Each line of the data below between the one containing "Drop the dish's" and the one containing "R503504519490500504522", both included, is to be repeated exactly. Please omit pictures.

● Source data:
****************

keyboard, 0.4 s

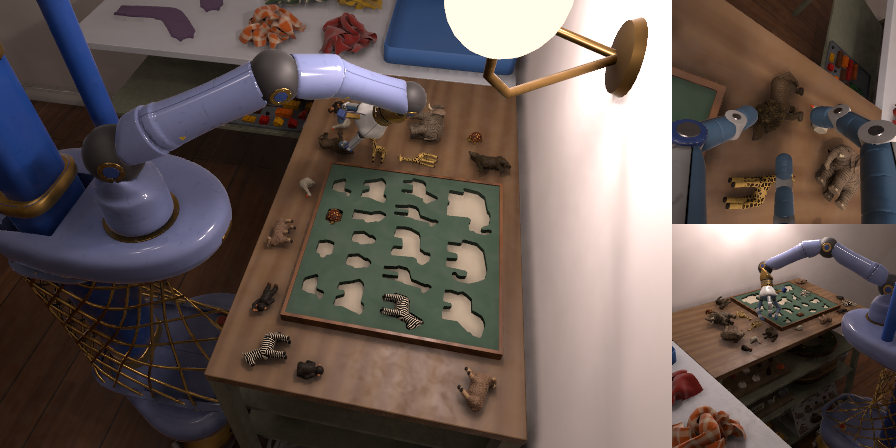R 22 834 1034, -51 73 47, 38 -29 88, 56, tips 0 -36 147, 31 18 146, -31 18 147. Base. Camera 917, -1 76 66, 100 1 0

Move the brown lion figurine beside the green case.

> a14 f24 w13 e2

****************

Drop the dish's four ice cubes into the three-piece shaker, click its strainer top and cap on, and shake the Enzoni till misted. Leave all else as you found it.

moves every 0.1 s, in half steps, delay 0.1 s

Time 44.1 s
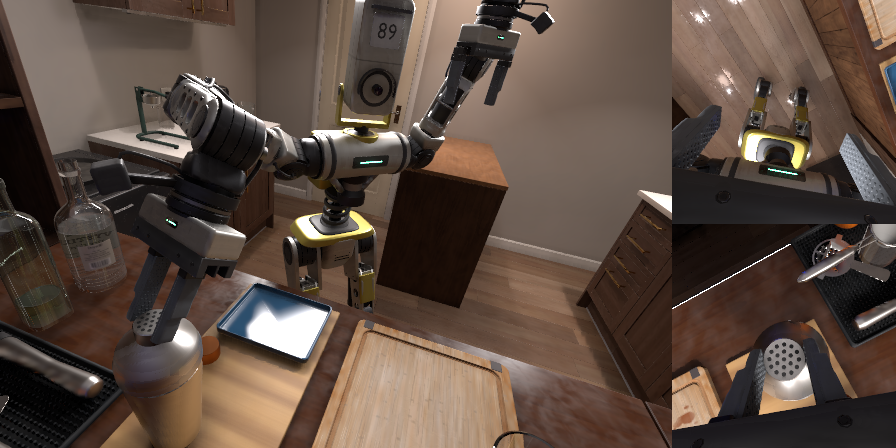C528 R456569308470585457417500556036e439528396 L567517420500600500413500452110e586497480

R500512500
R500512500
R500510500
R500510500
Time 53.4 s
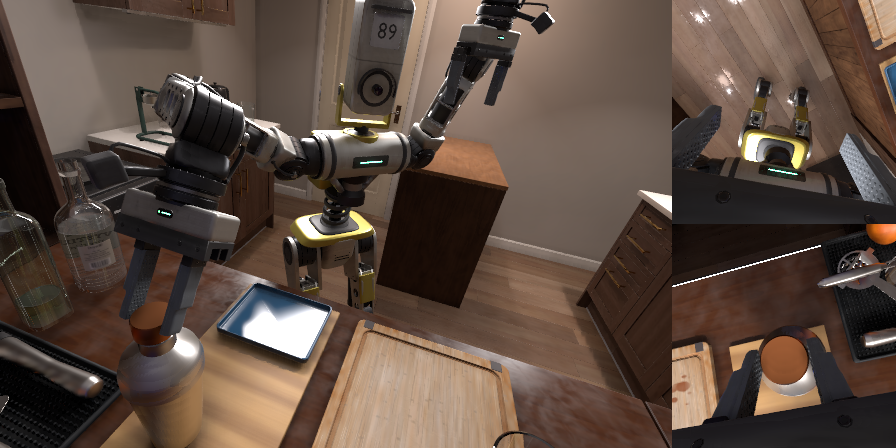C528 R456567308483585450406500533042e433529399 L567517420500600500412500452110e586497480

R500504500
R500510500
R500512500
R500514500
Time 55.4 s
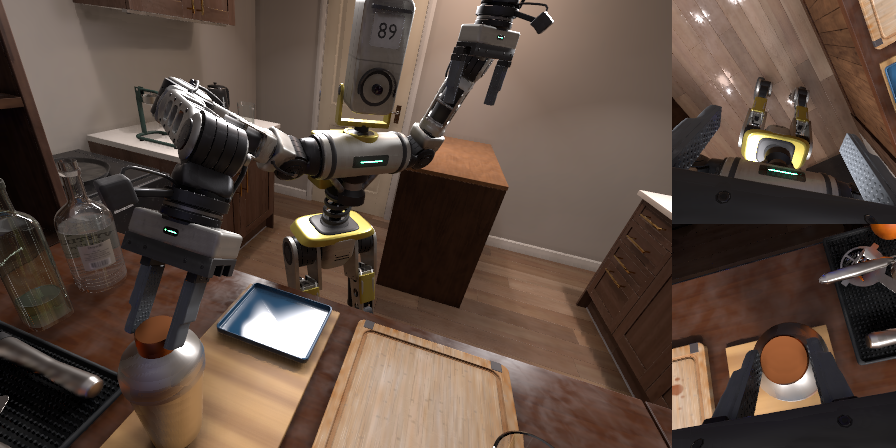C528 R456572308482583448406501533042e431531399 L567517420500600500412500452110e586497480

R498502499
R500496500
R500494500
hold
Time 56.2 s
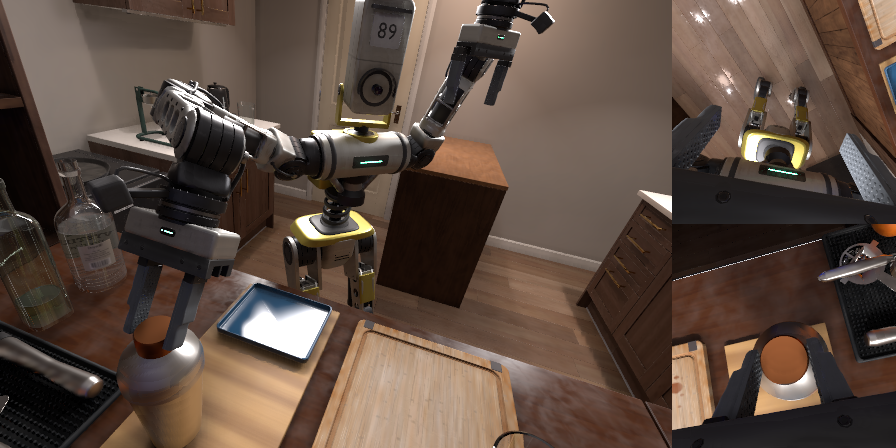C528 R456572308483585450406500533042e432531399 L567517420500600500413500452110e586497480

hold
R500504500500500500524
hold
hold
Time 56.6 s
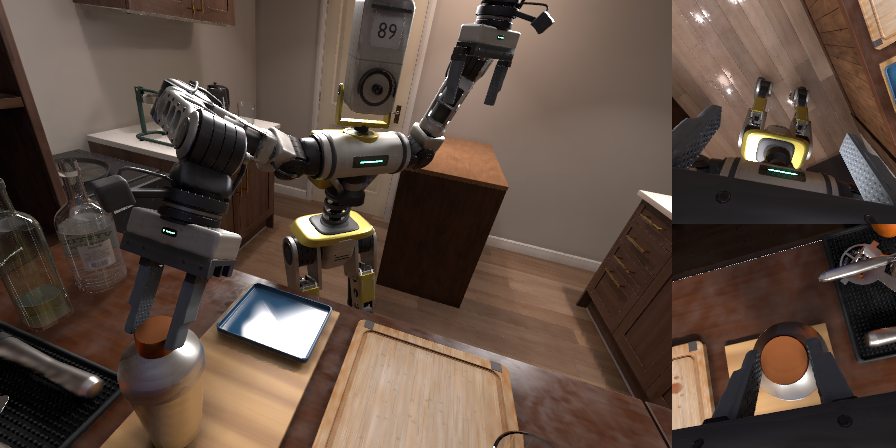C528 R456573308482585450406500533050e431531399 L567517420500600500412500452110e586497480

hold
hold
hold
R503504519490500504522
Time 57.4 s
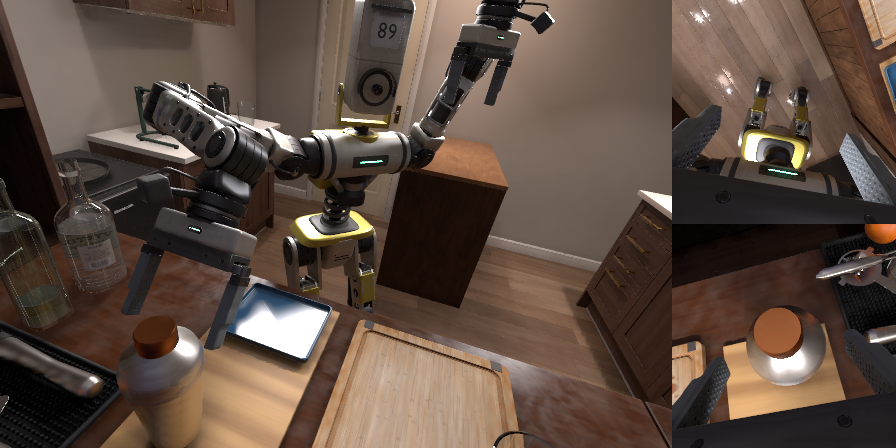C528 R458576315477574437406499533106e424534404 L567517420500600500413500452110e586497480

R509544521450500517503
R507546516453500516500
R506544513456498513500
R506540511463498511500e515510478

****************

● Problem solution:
Drop the dish's four ice cubes into the three-piece shaker, click its strainer top and cap on, and shake the Enzoni till misted. Leave all else as you found it.

moves every 0.1 s, in half steps, delay 0.1 s

Time 44.1 s
C528 R456569308470585457417500556036e439528396 L567517420500600500413500452110e586497480

R500512500
R500512500
R500510500
R500510500
Time 53.4 s
C528 R456567308483585450406500533042e433529399 L567517420500600500412500452110e586497480

R500504500
R500510500
R500512500
R500514500
Time 55.4 s
C528 R456572308482583448406501533042e431531399 L567517420500600500412500452110e586497480

R498502499
R500496500
R500494500
hold
Time 56.2 s
C528 R456572308483585450406500533042e432531399 L567517420500600500413500452110e586497480

hold
R500504500500500500524
hold
hold
Time 56.6 s
C528 R456573308482585450406500533050e431531399 L567517420500600500412500452110e586497480

hold
hold
hold
R503504519490500504522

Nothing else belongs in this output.